Word nerdery, the Paris edition

A photo posted by actung9 (@actung9) on

In case you didn’t know, I’m currently vacationing in Paris. My travel buddy, Yiannis, and I have been doing lots of Parisian stuff, including a visit to the Centre Pompidou; hitting a carnival where we rode the Ferris wheel and (dangerous) log flume (how dangerous? the only thing keeping us from flying out of the log were physics and hanging on for dear life); a boat tour of the Canal Saint-Martine; a visit to Parc de Bercy; and seeing American Ultra (at least the subtitles were Parisian).

But as two language buffs, we’ve also been noticing and wondering a lot about words.

Puce. When Yiannis went to use his credit card, the sales woman instructed him to put it into a different slot in the machine since his card had a puce, or microchip. That got him wondering about the word puce, which in French also means “flea.”

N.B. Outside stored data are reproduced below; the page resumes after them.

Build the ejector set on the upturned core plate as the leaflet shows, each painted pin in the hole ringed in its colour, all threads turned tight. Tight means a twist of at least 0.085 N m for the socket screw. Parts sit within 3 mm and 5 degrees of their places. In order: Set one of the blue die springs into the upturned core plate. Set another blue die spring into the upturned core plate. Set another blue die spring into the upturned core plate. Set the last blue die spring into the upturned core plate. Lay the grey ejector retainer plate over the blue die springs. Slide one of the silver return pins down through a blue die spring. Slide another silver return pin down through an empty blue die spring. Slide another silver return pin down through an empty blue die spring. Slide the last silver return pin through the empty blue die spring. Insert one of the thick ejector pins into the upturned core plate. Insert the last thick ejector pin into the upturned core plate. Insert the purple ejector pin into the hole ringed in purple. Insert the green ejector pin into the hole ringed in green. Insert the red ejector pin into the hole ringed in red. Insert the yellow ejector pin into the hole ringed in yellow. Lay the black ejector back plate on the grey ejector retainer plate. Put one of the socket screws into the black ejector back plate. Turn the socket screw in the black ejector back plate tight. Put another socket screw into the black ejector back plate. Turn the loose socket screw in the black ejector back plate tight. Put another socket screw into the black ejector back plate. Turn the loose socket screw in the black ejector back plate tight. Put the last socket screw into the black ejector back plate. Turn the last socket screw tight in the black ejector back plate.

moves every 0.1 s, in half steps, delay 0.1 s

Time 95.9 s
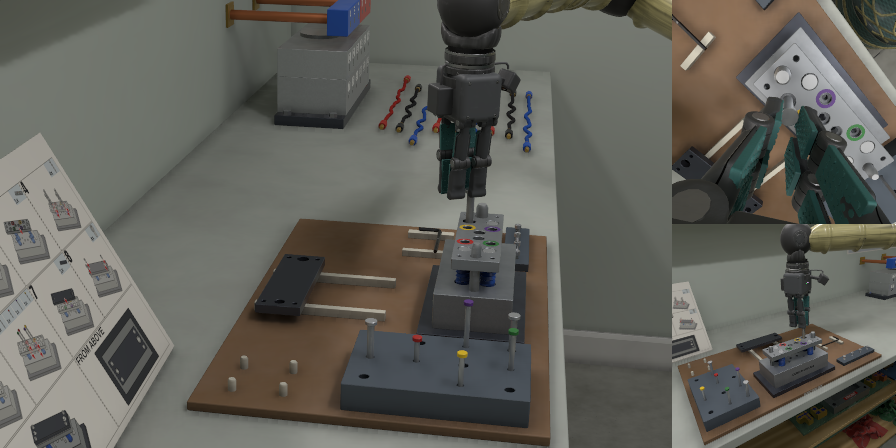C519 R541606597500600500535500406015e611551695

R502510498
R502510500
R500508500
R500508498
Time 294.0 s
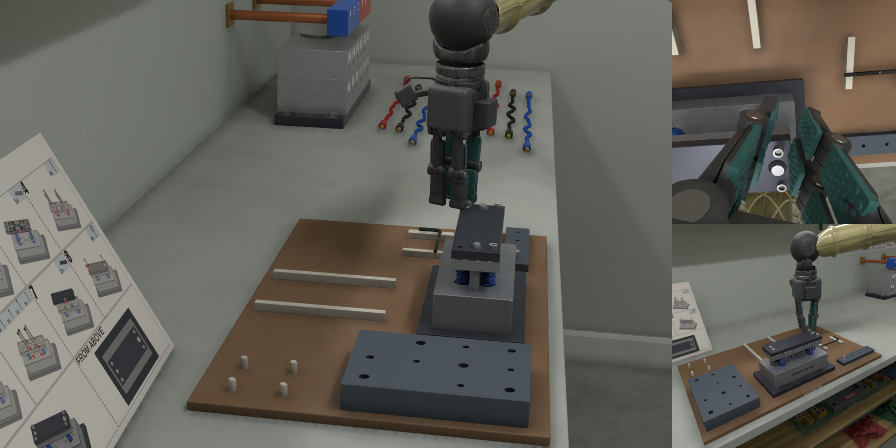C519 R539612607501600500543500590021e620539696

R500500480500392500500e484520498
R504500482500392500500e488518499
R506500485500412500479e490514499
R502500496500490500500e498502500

We guessed a chip was is so-called because it’s tiny like the blood-sucking insect, but then I wondered if the English color word was related too.

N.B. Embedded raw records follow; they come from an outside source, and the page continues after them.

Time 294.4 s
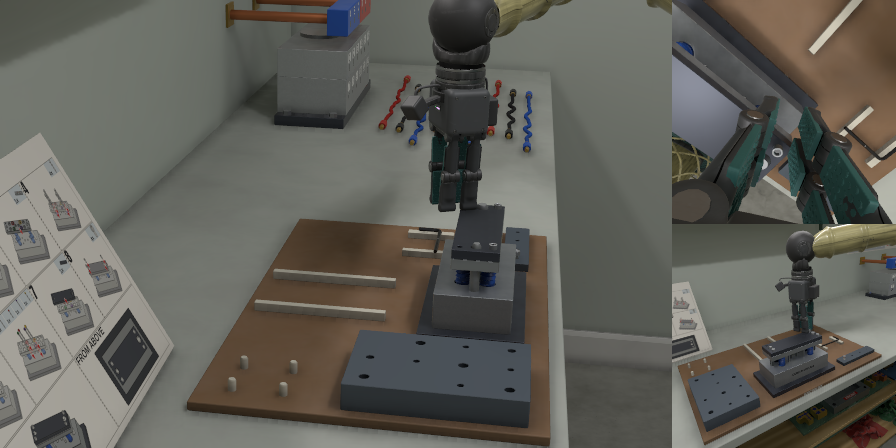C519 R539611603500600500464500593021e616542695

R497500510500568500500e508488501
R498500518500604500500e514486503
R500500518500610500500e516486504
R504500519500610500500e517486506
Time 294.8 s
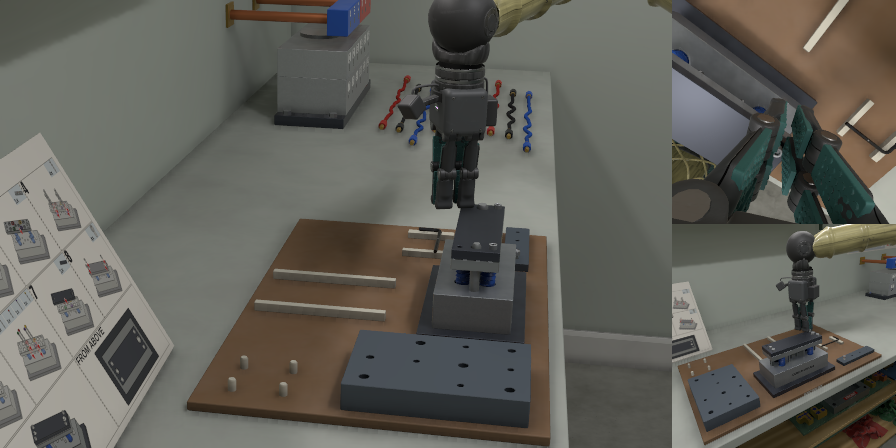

“Maybe it’s the color after you smash a flea,” Yiannis joked.

He turned out to be pretty close. The English puce does indeed come from the French puce meaning “flea-colored; flea,” which comes from the Latin pucilem, “flea.” The Online Etymology Dictionary goes on to say, “That [puce] could be generally recognized as a color seems a testimony to our ancestors’ intimacy with vermin.”

Bateaux-Mouche. While we were sunning ourselves along the Seine, we saw several boats called Bateaux-Mouche. From my high school French – and context clues – I knew that bateaux meant “boats,” but I didn’t recognize mouche.

Yiannis looked it up and saw a meaning of mouche was “fly” so we thought maybe it meant that the boats were fast (although they’re not). I dug a little a deeper and found that mouche also means “patch, beauty spot”; “bull’s-eye” (faire mouch means to hit the bull’s eye); and that a bateau mouche is an excursion or pleasure boat.

However, that mouche has nothing to do with a fly, beauty mark, or bull’s eye. Bateau mouche was a registered trademark and referred to where the boats were once manufactured, namely “the Mouche area of Lyon.”

Barbe à papa. At the carnival, Yiannis noticed a sign for cotton candy that read barbe à papa. “What does that mean?” he wondered, and looked it up: papa’s beard.

That got us curious about how cotton candy is referred to in other languages. According to this BBC forum, in British English it’s “candy floss”; Australian English, “fairy floss”; and in Dutch, suikerspin which translates as “sugar spider.”

Then I started wondering if the Japanese cream puff chain, Beard Papa’s, has anything to do with the French phrase. I didn’t find anything definitive, only speculation that the name is probably a literal translation.

And to complicate things further, cotton candy in Japanese is watakashi, which translates as, well, “cotton (wata) candy (kasha).” In more watakashi trivia, Amaicho Watakashi is a “character” associated with Utau, a Japanese singing synthesizer application.


19
Aug 15

NYC adjustment

I’m settling into life back on the east coast. After a few days at my parents’ house (which was somehow both relaxing and stressful), I’ve moved into a share in Brooklyn. While I’m doing fine, there are some things I’m still adjusting to:

The heat and humidity. I knew it was going to be bad, but I forgot how bad. Like can’t-sleep, about-to-pass-out-on-the-subway-platform, constantly-sweating bad. Meanwhile, it’s in the 60s in San Francisco (wah!).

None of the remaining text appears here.